Feb 06 2021 03:43 AM
Feb 06 2021 03:43 AM
Brain in bonsai doesn't test performance after 60 000+ iterations.
For teaching I use unmanaged local simulator AnyLogic.
Feb 06 2021 07:43 AM
Hi @MichalFEIT2020 ,
Are you saying that you are training a policy, and it does not appear to be learning after 60,000+ iterations? In other words, the average reward per episode is "flat" and doesn't appear to be improving?
There are a number of things that could explain this.
First, I'll point out that most problems require many more iterations than 60K — typically one or two orders of magnitude more — to fully train the policy. However, I'd normally expect to see some visible progress in the first 60K iterations. If you're not seeing that, it probably means there's a problem with your simulation model or the way you've specified the problem in inkling.
Looking at your inkling below, it appears that you're currently using a reward function, as opposed to a goal. You have also commented out your terminal function, which means that every episode is going to run for 1000 iterations (the value you've defined for `EpisodeIterationLimit`). That means you've run only 60 episodes so far, which is a _very_ small number.
Your reward function is based only on the `meanTime` state parameter. I don't know how this is calculated in your simulation, what it represents, or how its value depends on the actions `p1` through `p4`. If you could explain more, I might be able to offer more suggestions. Based on the symptoms you've described, I'm guessing that `meanTime` is not a function of `p1` through `p4` or is stochastic.
Feb 06 2021 11:41 AM
@erictr Simulation is about crossroad. meanTime is time cars spend at intersection and <p1 ... p4> is parameters of green lights in that intersection. In the picture is my learning progres which is, none ....

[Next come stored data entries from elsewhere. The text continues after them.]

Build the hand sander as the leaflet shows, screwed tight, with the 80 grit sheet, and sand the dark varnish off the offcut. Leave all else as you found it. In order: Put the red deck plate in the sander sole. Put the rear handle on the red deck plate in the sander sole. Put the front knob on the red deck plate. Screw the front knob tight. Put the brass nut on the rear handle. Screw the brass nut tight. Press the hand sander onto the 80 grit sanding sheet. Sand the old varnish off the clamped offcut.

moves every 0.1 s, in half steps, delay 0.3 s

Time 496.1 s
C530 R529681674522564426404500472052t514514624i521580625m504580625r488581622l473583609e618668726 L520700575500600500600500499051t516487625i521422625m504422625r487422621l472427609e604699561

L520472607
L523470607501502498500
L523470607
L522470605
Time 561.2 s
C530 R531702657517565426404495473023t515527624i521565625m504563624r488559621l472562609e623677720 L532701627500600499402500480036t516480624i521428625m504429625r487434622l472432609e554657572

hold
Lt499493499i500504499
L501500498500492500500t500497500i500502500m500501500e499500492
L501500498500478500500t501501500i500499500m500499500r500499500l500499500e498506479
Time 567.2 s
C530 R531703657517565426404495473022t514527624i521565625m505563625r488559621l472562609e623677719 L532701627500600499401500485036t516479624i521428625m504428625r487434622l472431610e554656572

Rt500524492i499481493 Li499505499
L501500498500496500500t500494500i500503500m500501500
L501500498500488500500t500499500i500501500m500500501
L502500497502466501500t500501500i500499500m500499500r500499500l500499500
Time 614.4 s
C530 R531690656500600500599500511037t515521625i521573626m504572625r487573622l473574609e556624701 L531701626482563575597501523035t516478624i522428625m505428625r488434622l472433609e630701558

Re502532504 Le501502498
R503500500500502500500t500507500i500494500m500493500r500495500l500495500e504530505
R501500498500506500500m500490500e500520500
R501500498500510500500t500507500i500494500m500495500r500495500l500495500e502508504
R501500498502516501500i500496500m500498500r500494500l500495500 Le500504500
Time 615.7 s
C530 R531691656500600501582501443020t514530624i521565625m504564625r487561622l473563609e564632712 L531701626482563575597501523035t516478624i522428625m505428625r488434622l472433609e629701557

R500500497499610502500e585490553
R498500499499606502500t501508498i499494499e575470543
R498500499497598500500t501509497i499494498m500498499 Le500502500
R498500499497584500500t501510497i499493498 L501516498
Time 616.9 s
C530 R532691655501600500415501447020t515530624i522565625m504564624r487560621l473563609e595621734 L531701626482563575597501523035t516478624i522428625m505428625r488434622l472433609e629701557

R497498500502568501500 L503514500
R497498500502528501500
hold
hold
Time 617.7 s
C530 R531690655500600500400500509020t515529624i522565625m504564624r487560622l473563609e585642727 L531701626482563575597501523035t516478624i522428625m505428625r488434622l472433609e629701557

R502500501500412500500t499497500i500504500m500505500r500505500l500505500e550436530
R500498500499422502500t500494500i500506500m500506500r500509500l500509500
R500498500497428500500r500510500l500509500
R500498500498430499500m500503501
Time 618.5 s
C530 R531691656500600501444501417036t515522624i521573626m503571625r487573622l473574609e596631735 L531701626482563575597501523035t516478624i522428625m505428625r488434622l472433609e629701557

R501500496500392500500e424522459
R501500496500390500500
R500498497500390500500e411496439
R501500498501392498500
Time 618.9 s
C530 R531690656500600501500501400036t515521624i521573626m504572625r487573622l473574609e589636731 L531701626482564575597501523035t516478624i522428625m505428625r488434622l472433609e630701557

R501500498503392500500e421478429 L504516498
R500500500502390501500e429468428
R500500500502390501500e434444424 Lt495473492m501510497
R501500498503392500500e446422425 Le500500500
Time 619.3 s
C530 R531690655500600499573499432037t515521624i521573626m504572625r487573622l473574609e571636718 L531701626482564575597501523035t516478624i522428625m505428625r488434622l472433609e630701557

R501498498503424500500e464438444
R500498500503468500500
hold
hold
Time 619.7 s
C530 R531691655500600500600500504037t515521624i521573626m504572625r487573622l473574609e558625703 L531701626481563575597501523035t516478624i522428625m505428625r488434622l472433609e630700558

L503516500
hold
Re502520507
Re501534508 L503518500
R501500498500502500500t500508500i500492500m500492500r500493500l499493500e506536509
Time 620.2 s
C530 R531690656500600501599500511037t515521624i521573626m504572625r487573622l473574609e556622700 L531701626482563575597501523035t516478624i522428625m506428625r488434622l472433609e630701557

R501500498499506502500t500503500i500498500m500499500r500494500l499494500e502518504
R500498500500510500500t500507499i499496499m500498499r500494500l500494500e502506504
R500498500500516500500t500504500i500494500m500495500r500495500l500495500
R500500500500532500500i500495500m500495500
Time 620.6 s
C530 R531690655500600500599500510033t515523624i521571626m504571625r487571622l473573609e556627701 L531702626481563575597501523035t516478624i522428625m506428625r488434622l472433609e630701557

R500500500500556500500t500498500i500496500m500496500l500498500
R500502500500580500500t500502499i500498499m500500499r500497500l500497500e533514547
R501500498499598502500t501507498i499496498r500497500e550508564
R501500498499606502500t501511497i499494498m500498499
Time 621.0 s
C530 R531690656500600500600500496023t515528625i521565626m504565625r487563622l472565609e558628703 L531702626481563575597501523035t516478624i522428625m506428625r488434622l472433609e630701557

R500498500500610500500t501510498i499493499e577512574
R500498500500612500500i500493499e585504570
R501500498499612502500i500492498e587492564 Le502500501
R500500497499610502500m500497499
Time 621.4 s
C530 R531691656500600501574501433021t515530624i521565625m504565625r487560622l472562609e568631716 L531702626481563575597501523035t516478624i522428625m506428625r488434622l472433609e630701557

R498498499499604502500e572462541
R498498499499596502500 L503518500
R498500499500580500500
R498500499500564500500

When i try use simulator package it's failed with error:
Unable to start test
Resource type 'Microsoft.ContainerInstance/containerGroups' container group quota 'StandardCores' exceeded in region 'westus2'. Limit: '10', Usage: '34' Requested: '1'.
(default_30 / v01 / Concept1 / Train / e8ccff1e-debb-4eab-bcd3-00921ce4e6e3)
I have already send request to rise up quotas.
Feb 06 2021 02:32 PM
@MichalFEIT2020 Thanks for the additional details. I think what's happening is that you haven't trained enough to get through even the first batch, so no training has yet occurred. The RL training algorithms in the bonsai platform gather batches of state/action/reward information and use those batches when training. 1K episodes is probably not enough to make a single batch.
Training will go much faster if you're able to run multiple simulation instances in parallel. Once your quota limits have been increased, you should be able to make more rapid progress.
Let us know if you have any other questions or run into other problems. We're here to help.